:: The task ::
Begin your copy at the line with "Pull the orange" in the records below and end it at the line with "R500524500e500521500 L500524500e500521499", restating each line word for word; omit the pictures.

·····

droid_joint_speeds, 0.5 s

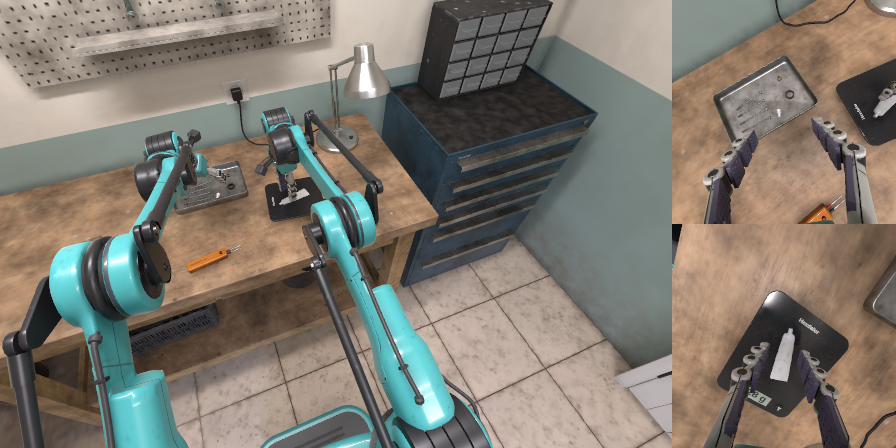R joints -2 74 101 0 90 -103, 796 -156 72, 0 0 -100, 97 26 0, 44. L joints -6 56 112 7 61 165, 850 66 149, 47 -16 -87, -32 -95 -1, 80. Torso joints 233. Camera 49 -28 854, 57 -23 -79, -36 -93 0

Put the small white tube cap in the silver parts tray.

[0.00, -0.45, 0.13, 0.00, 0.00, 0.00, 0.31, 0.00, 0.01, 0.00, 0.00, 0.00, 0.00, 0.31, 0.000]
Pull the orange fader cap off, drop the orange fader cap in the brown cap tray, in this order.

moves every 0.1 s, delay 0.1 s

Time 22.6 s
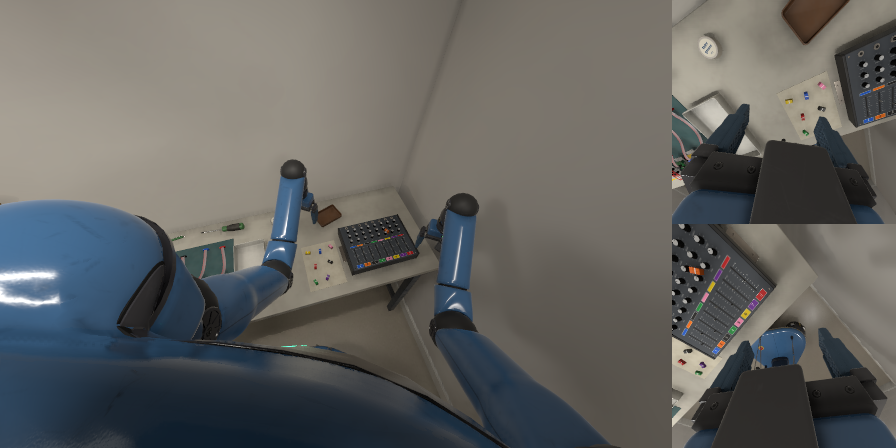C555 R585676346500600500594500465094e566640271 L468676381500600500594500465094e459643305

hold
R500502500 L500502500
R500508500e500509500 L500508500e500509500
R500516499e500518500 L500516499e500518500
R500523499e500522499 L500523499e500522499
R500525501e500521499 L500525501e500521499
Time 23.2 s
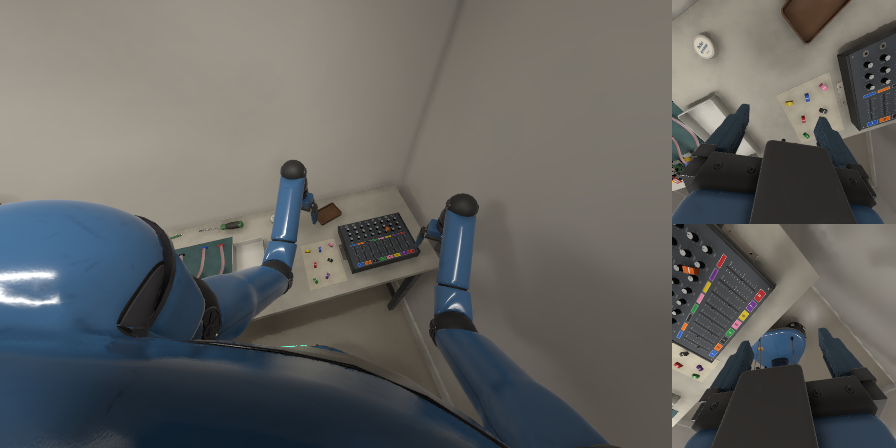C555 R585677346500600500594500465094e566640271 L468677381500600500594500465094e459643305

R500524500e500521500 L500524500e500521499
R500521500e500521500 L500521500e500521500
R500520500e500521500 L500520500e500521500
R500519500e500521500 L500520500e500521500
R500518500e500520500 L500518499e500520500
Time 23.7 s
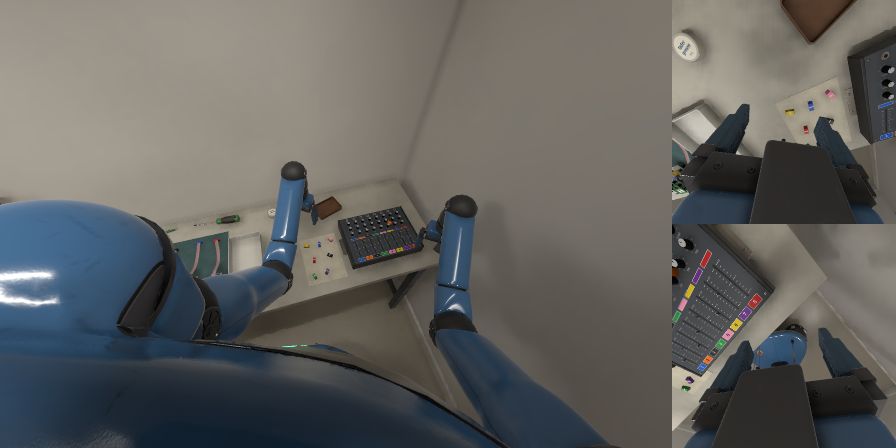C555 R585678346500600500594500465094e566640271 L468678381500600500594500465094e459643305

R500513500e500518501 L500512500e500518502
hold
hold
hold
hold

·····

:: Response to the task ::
Pull the orange fader cap off, drop the orange fader cap in the brown cap tray, in this order.

moves every 0.1 s, delay 0.1 s

Time 22.6 s
C555 R585676346500600500594500465094e566640271 L468676381500600500594500465094e459643305

hold
R500502500 L500502500
R500508500e500509500 L500508500e500509500
R500516499e500518500 L500516499e500518500
R500523499e500522499 L500523499e500522499
R500525501e500521499 L500525501e500521499
Time 23.2 s
C555 R585677346500600500594500465094e566640271 L468677381500600500594500465094e459643305

R500524500e500521500 L500524500e500521499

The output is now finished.